Since 1948, Palestinians have endured a relentless campaign of violence and oppression that can be described as "death by a thousand pinpricks"—a slow, systematic erosion of their lives, land, and rights through cumulative acts of aggression. This pattern, rooted in the historical dynamics of colonial domination, aligns with the concept of "necrocolonialism," a term that encapsulates the deliberate infliction of death and suffering as a tool of control. The X post by Sarah Wilkinson on April 4, 2025, showing bodies blasted into the sky by a massive Israeli bomb in Gaza, serves as a stark illustration of this violence, but it is only one of many "pinpricks" in a decades-long process of destruction.

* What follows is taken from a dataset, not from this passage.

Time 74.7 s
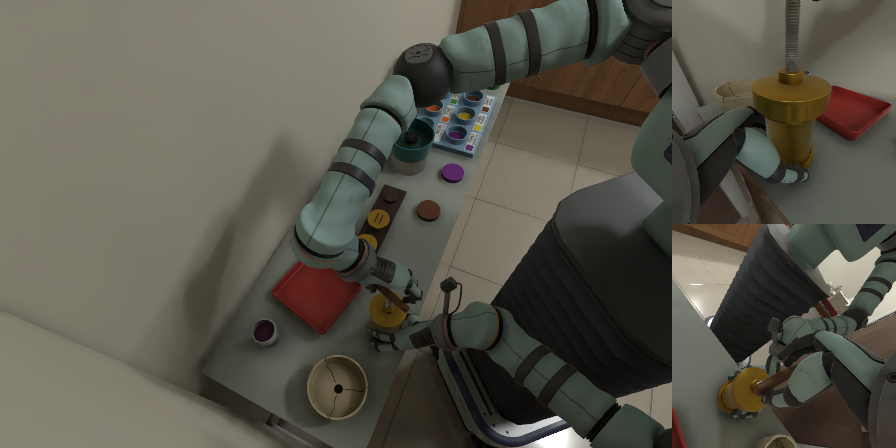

The 1948 Nakba marked the beginning of this campaign, with over 700,000 Palestinians expelled from their homes during the establishment of Israel. Village by village, families were displaced, often through massacres like Deir Yassin, where over 100 Palestinians were killed. This ethnic cleansing was not a singular event but a series of "pinpricks" that continued through the demolition of hundreds of villages in the following decades. Each expulsion, each destroyed home, contributed to the broader project of erasing Palestinian presence, a hallmark of necrocolonialism’s focus on death and domination.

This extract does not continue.